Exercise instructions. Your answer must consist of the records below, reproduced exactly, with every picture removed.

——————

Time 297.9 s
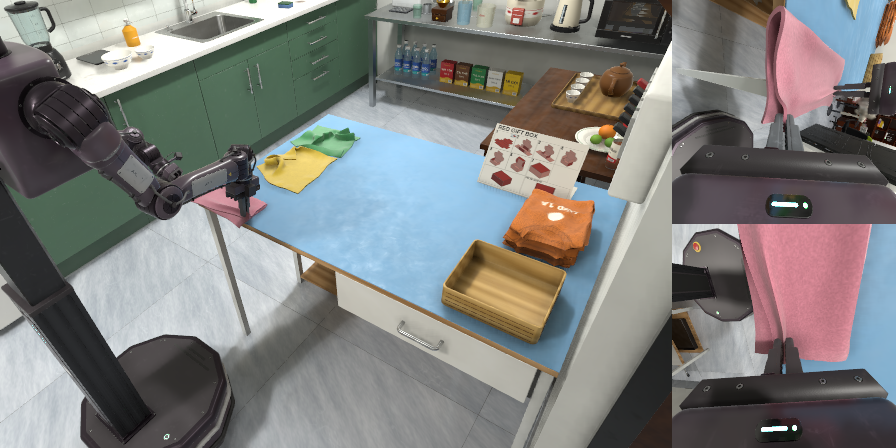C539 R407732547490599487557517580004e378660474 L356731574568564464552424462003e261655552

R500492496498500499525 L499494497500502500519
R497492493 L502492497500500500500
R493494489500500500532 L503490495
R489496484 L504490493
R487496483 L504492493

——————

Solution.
Time 297.9 s
C539 R407732547490599487557517580004e378660474 L356731574568564464552424462003e261655552

R500492496498500499525 L499494497500502500519
R497492493 L502492497500500500500
R493494489500500500532 L503490495
R489496484 L504490493
R487496483 L504492493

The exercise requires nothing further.